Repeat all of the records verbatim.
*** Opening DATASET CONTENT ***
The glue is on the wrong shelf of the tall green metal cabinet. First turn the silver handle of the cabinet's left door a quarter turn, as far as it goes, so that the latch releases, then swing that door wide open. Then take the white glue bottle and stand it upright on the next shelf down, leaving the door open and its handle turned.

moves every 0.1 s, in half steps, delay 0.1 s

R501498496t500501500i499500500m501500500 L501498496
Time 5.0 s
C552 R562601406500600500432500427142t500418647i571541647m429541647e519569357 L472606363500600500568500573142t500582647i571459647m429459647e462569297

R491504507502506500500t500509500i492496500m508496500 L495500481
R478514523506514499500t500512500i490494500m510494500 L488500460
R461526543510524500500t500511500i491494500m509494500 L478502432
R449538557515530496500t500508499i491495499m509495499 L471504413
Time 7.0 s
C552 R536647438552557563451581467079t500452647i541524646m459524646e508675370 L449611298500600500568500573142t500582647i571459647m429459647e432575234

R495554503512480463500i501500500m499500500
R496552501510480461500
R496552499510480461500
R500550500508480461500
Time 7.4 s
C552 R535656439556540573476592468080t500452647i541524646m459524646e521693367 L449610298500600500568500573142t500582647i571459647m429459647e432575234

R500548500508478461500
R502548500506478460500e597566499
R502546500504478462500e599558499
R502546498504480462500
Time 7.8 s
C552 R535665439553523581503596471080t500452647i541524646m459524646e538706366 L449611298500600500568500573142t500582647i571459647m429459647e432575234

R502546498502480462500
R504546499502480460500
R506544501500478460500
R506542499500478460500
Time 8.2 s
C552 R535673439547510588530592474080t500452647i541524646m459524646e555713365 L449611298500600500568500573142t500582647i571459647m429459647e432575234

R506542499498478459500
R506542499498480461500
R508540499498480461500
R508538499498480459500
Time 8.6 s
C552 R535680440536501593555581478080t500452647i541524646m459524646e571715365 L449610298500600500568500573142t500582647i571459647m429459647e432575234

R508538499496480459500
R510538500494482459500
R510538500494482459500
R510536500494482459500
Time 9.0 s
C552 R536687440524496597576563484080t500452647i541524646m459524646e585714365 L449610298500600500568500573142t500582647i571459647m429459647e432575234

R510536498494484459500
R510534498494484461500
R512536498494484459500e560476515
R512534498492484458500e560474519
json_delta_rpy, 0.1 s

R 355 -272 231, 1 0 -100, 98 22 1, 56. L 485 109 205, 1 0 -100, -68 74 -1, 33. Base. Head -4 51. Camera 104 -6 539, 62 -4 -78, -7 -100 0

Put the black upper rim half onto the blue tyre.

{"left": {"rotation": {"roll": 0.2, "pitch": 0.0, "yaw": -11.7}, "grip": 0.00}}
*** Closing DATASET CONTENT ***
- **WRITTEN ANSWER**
The glue is on the wrong shelf of the tall green metal cabinet. First turn the silver handle of the cabinet's left door a quarter turn, as far as it goes, so that the latch releases, then swing that door wide open. Then take the white glue bottle and stand it upright on the next shelf down, leaving the door open and its handle turned.

moves every 0.1 s, in half steps, delay 0.1 s

R501498496t500501500i499500500m501500500 L501498496
Time 5.0 s
C552 R562601406500600500432500427142t500418647i571541647m429541647e519569357 L472606363500600500568500573142t500582647i571459647m429459647e462569297

R491504507502506500500t500509500i492496500m508496500 L495500481
R478514523506514499500t500512500i490494500m510494500 L488500460
R461526543510524500500t500511500i491494500m509494500 L478502432
R449538557515530496500t500508499i491495499m509495499 L471504413
Time 7.0 s
C552 R536647438552557563451581467079t500452647i541524646m459524646e508675370 L449611298500600500568500573142t500582647i571459647m429459647e432575234

R495554503512480463500i501500500m499500500
R496552501510480461500
R496552499510480461500
R500550500508480461500
Time 7.4 s
C552 R535656439556540573476592468080t500452647i541524646m459524646e521693367 L449610298500600500568500573142t500582647i571459647m429459647e432575234

R500548500508478461500
R502548500506478460500e597566499
R502546500504478462500e599558499
R502546498504480462500
Time 7.8 s
C552 R535665439553523581503596471080t500452647i541524646m459524646e538706366 L449611298500600500568500573142t500582647i571459647m429459647e432575234

R502546498502480462500
R504546499502480460500
R506544501500478460500
R506542499500478460500
Time 8.2 s
C552 R535673439547510588530592474080t500452647i541524646m459524646e555713365 L449611298500600500568500573142t500582647i571459647m429459647e432575234

R506542499498478459500
R506542499498480461500
R508540499498480461500
R508538499498480459500
Time 8.6 s
C552 R535680440536501593555581478080t500452647i541524646m459524646e571715365 L449610298500600500568500573142t500582647i571459647m429459647e432575234

R508538499496480459500
R510538500494482459500
R510538500494482459500
R510536500494482459500
Time 9.0 s
C552 R536687440524496597576563484080t500452647i541524646m459524646e585714365 L449610298500600500568500573142t500582647i571459647m429459647e432575234

R510536498494484459500
R510534498494484461500
R512536498494484459500e560476515
R512534498492484458500e560474519
json_delta_rpy, 0.1 s

R 355 -272 231, 1 0 -100, 98 22 1, 56. L 485 109 205, 1 0 -100, -68 74 -1, 33. Base. Head -4 51. Camera 104 -6 539, 62 -4 -78, -7 -100 0

Put the black upper rim half onto the blue tyre.

{"left": {"rotation": {"roll": 0.2, "pitch": 0.0, "yaw": -11.7}, "grip": 0.00}}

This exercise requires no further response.